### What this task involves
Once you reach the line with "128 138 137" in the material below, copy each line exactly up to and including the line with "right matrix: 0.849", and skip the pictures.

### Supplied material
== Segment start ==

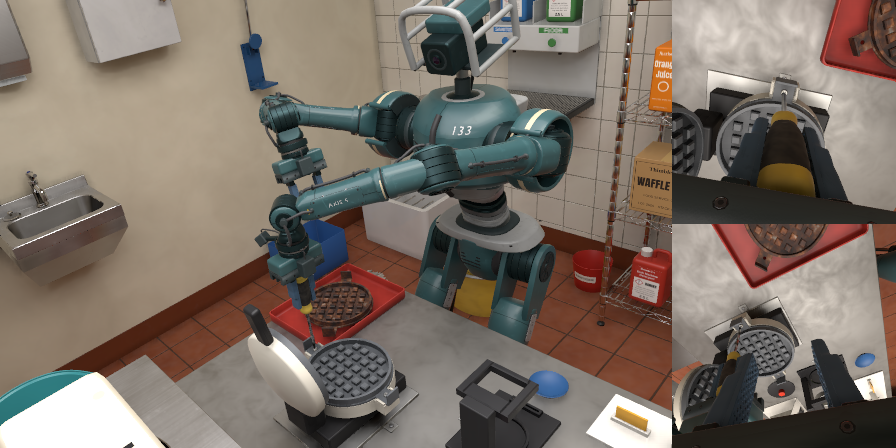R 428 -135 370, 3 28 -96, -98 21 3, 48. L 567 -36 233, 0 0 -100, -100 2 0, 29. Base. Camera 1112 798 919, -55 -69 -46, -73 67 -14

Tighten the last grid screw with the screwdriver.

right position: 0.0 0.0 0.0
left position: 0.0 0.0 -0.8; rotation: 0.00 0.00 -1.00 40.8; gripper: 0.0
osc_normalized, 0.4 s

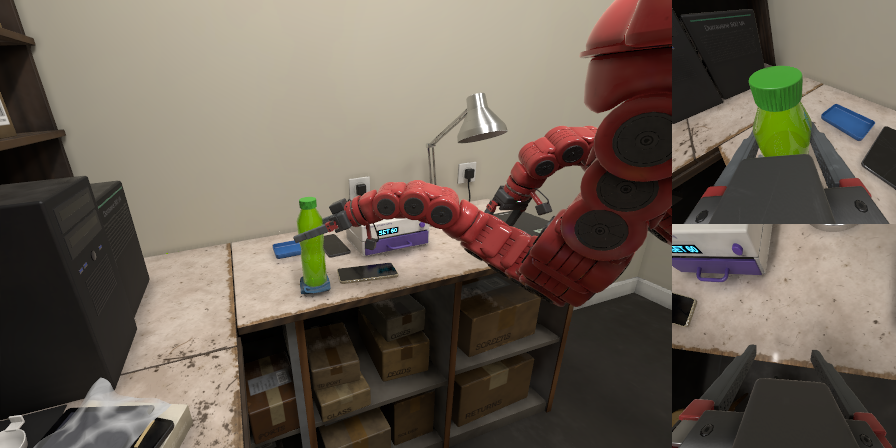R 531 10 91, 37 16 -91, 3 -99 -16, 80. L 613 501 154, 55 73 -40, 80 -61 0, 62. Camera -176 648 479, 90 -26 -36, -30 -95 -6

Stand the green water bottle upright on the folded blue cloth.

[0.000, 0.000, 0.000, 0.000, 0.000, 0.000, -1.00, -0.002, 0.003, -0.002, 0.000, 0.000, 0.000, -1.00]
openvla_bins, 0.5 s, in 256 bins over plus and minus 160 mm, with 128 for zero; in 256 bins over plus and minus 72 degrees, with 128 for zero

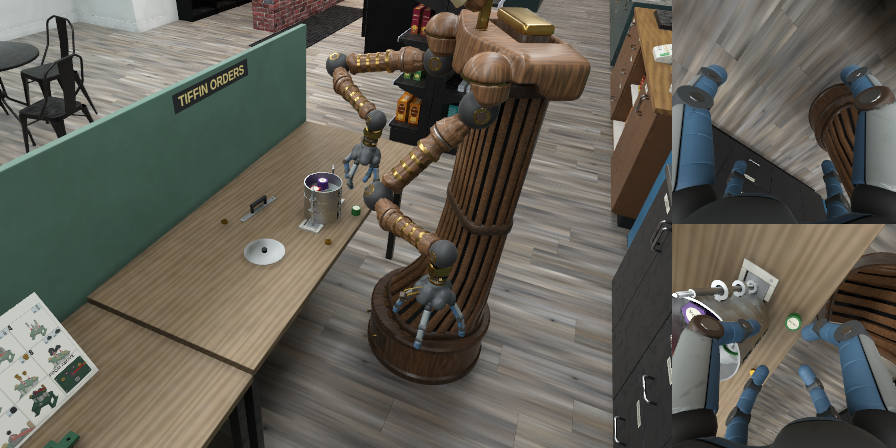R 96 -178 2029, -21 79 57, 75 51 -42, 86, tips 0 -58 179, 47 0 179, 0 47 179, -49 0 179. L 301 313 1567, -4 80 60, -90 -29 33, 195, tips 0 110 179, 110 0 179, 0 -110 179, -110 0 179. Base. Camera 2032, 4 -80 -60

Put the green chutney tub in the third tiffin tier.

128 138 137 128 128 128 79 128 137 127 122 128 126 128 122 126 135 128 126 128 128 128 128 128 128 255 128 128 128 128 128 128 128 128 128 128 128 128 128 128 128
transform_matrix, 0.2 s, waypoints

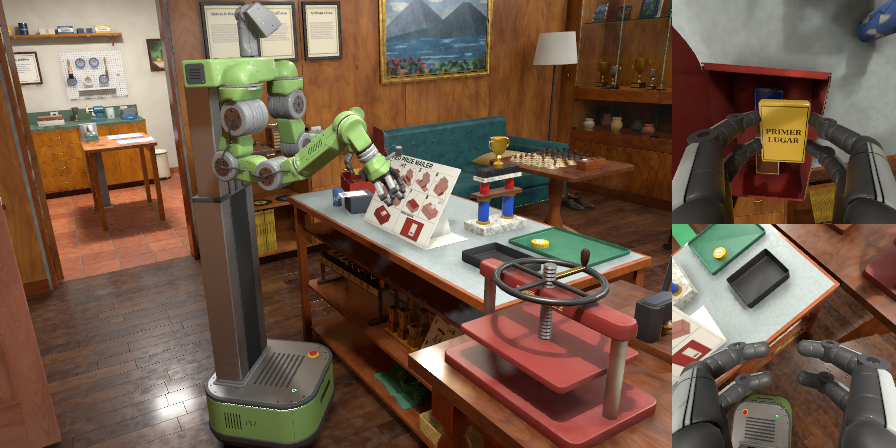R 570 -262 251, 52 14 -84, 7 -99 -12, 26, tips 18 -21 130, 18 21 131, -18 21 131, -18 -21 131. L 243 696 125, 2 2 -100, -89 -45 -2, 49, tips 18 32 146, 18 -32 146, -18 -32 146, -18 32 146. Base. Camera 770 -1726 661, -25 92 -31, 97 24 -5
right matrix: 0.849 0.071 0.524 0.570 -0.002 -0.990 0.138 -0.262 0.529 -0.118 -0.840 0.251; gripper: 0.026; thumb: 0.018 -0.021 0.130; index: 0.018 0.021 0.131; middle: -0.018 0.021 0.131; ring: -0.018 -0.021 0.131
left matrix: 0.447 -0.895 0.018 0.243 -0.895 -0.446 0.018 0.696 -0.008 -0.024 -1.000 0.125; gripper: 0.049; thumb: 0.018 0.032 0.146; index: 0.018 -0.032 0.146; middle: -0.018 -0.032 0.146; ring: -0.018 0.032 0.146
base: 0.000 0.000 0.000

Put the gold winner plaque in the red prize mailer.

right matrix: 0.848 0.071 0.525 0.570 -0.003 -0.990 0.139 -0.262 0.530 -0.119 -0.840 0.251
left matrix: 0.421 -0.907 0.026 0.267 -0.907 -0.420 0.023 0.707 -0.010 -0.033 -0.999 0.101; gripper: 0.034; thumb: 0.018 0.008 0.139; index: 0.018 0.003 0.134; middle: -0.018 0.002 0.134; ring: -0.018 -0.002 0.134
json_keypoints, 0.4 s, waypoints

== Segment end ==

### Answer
128 138 137 128 128 128 79 128 137 127 122 128 126 128 122 126 135 128 126 128 128 128 128 128 128 255 128 128 128 128 128 128 128 128 128 128 128 128 128 128 128
transform_matrix, 0.2 s, waypoints

R 570 -262 251, 52 14 -84, 7 -99 -12, 26, tips 18 -21 130, 18 21 131, -18 21 131, -18 -21 131. L 243 696 125, 2 2 -100, -89 -45 -2, 49, tips 18 32 146, 18 -32 146, -18 -32 146, -18 32 146. Base. Camera 770 -1726 661, -25 92 -31, 97 24 -5
right matrix: 0.849 0.071 0.524 0.570 -0.002 -0.990 0.138 -0.262 0.529 -0.118 -0.840 0.251; gripper: 0.026; thumb: 0.018 -0.021 0.130; index: 0.018 0.021 0.131; middle: -0.018 0.021 0.131; ring: -0.018 -0.021 0.131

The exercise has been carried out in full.